A single faint infrared source, detected first in 1983 and then again between 2006 and 2007, has emerged as the strongest candidate yet for the hypothetical Planet Nine. Researchers cross-matched two all-sky far-infrared surveys separated by 23 years and found an object whose slow apparent motion across the sky fits what a distant, massive planet orbiting hundreds of astronomical units from the Sun would produce. If confirmed by follow-up telescopes, the detection would reshape models of the outer solar system and help explain why a cluster of distant Kuiper Belt objects share suspiciously similar orbits.
Why a 23-year infrared baseline changes the Planet Nine search
Most efforts to find Planet Nine have relied on gravitational clues, specifically the orbital alignment of distant trans-Neptunian objects that statistical models struggle to explain without a hidden massive body. Optical surveys have repeatedly come up empty because a planet at such extreme distances would reflect almost no sunlight. The new approach sidesteps that problem by hunting in the far infrared, where even a cold, distant world radiates detectable thermal energy. By comparing catalogs from two separate space missions flown decades apart, the research team could filter out the overwhelming majority of stationary background sources, such as galaxies and interstellar dust clumps, and isolate anything that moved.
The two missions at the center of the work are NASA’s Infrared Astronomical Satellite, which surveyed the sky in 1983, and the Japanese-led AKARI satellite, which operated between 2006 and 2007. The gap between those epochs, 23 years, is long enough for even an extremely distant planet to shift its position by a measurable amount on the sky. A closer or faster-moving object would shift too much and leave the search window, while truly stationary sources would not shift at all. That narrow motion filter is what makes the candidate stand out and gives the method its power: any surviving match is either a Solar System body or an unusual artifact that mimics slow motion.

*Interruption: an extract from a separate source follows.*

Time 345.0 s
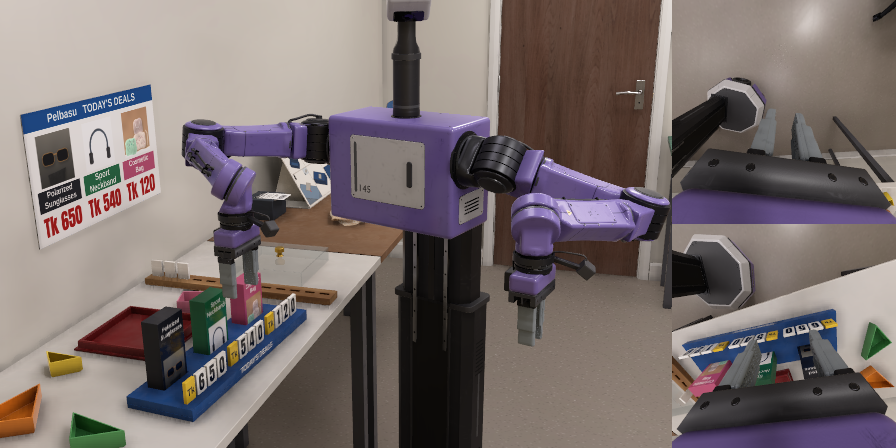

How IRAS and AKARI catalogs produced a single candidate
The research, published in a peer-reviewed journal and made available through a Cambridge-hosted article, describes a filtering pipeline applied to two specific data products. From the 1983 epoch the team used the IRAS Point Source Catalog version 2.0, a well-established archive of discrete infrared detections across four wavelength bands. From the later epoch they drew on the AKARI/FIS Bright Source Catalog version 1.0, which covers overlapping far-infrared wavelengths near 65 microns. Both catalogs are publicly archived and have been used for decades in astrophysics, but no previous study had systematically cross-matched them with the specific goal of detecting planetary proper motion.
The pipeline worked by pairing each IRAS 60-micron detection with any AKARI 65-micron source located within a displacement window consistent with the expected angular speed of Planet Nine. The search window was tuned so that an object hundreds of astronomical units away would move just enough over 23 years to land within a ring-shaped region on the later sky map. Known asteroids, variable stars, and catalog artifacts were removed at successive stages. After all cuts, a single candidate survived. Its infrared brightness ratio between the two bands carries information about surface temperature and reflectivity, hinting at a cold, dark body rather than a warm dust clump or background galaxy.
Interpreting that flux ratio requires assumptions about how efficiently the object absorbs and emits radiation. If the ratio implies a lower albedo than most dynamical models assume, the object could be smaller in radius than the five-to-ten Earth-mass super-Earth that theorists typically invoke. On the other hand, a higher emissivity surface could allow a more massive planet to remain consistent with the observed brightness. Stacking additional archival far-infrared scans at the predicted position could refine that spectral profile and narrow the size estimate before any new telescope time is spent.
The methodological narrative is expanded in a publicly posted preprint under identifier 2504.17288, which includes figures and appendices that detail the candidate selection steps. Between the peer-reviewed text and the preprint, independent researchers have enough information to reproduce the cross-matching procedure, test alternative motion filters, and apply similar techniques to other catalog pairs. The authors emphasize reproducibility by outlining their quality cuts, positional tolerances, and criteria for rejecting likely false positives.
What stands between this candidate and confirmation
Several gaps in the evidence keep this result firmly in the “candidate” category. The published analysis does not include public coordinates or a photometry table for the specific detection, which means other teams cannot yet point their own telescopes at the spot and look for corroboration. Without a precise sky position and uncertainty ellipse, it is impossible to check whether the same source appears in other infrared or submillimeter surveys, or whether any optical counterpart exists at deeper magnitudes.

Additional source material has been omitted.